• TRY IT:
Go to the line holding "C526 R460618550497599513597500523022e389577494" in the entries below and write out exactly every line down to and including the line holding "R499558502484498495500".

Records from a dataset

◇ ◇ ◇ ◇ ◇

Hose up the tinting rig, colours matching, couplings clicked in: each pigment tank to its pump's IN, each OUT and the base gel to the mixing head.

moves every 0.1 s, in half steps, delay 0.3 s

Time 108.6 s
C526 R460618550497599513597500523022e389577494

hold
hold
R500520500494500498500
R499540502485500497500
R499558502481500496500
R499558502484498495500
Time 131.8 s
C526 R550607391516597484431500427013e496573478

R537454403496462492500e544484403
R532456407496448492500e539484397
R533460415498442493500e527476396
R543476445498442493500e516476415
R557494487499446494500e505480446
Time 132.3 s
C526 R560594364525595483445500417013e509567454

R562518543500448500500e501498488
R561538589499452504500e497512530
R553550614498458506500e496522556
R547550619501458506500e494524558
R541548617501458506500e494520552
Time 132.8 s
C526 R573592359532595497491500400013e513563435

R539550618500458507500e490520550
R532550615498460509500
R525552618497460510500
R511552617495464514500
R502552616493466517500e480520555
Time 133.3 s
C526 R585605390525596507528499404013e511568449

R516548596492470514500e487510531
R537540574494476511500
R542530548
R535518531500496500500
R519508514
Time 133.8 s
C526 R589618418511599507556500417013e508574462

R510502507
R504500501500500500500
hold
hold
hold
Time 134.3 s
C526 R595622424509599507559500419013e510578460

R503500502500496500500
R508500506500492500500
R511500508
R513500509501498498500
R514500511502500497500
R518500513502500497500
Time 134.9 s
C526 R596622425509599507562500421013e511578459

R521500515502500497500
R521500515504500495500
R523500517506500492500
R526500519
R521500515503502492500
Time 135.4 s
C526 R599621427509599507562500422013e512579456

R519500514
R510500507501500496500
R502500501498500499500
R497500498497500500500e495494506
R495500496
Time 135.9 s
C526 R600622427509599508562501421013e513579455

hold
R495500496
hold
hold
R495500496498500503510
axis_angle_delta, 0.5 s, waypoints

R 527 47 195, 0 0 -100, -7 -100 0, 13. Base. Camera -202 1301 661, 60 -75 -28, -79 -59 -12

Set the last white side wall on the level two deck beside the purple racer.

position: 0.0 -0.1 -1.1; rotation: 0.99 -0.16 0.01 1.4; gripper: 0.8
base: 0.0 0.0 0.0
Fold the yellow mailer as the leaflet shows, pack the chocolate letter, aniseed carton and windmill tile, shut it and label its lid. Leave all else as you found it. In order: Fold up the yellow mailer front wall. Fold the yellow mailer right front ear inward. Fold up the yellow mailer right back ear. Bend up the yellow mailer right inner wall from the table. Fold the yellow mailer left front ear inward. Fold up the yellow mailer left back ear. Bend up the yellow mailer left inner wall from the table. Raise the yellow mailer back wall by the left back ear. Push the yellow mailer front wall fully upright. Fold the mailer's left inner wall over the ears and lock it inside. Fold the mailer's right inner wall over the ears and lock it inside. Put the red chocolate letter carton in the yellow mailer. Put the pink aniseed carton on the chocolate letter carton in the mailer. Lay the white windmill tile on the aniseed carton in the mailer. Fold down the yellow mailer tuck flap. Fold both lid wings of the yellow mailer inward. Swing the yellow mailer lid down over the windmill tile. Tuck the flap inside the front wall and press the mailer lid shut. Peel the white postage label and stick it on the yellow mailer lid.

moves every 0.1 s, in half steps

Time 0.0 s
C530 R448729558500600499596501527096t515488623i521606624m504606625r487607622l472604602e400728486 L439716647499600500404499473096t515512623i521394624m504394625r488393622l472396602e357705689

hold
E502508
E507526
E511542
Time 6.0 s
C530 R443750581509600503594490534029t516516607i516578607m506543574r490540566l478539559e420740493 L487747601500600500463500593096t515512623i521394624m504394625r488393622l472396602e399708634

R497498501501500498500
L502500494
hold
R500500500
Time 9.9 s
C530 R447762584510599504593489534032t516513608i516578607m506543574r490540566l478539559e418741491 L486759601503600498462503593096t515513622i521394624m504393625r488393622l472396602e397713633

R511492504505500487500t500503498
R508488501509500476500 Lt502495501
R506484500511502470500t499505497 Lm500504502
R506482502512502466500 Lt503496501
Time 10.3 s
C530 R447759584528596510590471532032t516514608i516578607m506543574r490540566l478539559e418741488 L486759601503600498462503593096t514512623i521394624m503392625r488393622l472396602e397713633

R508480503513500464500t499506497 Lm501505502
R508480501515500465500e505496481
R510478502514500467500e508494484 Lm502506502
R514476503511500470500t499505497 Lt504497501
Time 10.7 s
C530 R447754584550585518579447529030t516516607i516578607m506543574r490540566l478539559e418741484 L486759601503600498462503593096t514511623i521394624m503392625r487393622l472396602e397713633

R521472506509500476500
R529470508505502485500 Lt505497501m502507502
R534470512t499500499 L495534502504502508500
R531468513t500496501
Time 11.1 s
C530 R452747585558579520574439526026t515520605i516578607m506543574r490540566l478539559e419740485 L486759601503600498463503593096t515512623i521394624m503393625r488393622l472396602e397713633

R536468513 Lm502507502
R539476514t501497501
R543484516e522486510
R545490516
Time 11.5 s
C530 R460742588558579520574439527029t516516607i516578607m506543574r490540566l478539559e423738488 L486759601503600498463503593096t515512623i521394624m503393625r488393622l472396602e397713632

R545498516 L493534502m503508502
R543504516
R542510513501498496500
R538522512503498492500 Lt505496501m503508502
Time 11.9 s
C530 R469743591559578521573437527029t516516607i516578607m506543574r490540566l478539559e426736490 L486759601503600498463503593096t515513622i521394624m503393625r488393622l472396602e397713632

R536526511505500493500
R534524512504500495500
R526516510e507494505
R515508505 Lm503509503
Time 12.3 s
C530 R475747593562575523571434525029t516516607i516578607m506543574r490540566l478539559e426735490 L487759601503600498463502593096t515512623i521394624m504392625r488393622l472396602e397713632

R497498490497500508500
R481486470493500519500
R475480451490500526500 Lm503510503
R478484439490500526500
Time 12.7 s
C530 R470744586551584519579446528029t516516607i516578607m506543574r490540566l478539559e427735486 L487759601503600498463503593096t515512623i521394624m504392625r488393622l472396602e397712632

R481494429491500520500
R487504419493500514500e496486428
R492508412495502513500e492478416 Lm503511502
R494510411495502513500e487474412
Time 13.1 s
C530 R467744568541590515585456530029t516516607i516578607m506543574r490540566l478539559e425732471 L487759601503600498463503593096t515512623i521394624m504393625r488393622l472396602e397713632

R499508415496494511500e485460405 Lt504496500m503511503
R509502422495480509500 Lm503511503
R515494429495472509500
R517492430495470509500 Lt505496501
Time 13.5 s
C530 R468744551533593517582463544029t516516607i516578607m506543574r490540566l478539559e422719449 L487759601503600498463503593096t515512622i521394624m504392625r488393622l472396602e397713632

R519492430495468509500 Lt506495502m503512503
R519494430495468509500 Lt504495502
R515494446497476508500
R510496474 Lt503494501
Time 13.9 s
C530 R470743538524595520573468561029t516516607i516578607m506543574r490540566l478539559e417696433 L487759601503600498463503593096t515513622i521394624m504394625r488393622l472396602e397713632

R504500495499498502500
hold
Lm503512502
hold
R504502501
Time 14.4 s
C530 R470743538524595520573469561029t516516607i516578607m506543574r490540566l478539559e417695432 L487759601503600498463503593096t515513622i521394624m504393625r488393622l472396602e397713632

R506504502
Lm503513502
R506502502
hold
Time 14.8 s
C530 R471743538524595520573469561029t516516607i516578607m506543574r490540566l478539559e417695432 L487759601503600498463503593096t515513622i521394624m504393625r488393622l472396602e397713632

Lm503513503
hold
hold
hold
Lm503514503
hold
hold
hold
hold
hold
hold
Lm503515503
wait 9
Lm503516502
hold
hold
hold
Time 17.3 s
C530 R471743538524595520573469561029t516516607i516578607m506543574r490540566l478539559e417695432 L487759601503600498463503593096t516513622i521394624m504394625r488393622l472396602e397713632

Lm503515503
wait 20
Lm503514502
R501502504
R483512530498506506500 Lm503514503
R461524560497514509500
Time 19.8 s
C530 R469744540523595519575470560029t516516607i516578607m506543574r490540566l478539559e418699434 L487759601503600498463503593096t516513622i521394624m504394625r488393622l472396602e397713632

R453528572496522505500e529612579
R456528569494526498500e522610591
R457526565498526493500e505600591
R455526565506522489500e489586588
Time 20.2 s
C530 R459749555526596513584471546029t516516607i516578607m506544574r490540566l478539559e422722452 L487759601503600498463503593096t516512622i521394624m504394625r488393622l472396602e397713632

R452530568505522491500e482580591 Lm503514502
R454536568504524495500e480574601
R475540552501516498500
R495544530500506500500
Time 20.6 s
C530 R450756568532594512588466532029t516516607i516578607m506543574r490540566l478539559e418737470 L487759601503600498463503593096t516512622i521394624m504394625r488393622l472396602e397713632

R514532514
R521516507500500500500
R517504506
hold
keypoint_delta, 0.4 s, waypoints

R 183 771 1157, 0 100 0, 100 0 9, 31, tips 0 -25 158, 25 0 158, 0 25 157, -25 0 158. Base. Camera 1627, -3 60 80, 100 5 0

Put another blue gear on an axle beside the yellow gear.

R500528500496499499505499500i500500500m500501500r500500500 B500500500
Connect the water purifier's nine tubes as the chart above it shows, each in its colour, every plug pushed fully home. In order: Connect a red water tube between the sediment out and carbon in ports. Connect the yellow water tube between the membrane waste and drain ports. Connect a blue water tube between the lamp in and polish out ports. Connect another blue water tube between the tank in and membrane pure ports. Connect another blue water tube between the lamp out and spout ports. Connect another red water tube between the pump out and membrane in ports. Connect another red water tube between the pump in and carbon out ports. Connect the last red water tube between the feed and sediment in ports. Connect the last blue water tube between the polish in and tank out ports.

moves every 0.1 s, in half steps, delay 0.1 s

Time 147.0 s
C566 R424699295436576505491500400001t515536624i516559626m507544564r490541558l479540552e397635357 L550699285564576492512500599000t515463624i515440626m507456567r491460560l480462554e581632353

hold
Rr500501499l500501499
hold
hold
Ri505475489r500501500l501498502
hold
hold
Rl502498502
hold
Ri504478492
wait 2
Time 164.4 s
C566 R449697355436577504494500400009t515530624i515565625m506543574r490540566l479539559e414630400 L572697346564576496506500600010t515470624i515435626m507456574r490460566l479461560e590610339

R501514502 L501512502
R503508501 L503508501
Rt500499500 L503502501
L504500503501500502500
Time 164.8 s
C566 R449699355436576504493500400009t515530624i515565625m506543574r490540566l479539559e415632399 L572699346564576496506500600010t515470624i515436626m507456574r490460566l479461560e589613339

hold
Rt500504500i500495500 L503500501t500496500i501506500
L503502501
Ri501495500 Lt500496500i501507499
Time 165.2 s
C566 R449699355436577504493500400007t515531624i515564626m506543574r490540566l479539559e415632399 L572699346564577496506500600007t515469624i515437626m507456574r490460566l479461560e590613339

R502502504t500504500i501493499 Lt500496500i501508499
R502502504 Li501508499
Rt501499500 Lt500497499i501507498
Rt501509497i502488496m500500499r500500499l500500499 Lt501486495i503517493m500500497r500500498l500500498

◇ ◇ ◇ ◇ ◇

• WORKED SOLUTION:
C526 R460618550497599513597500523022e389577494

hold
hold
R500520500494500498500
R499540502485500497500
R499558502481500496500
R499558502484498495500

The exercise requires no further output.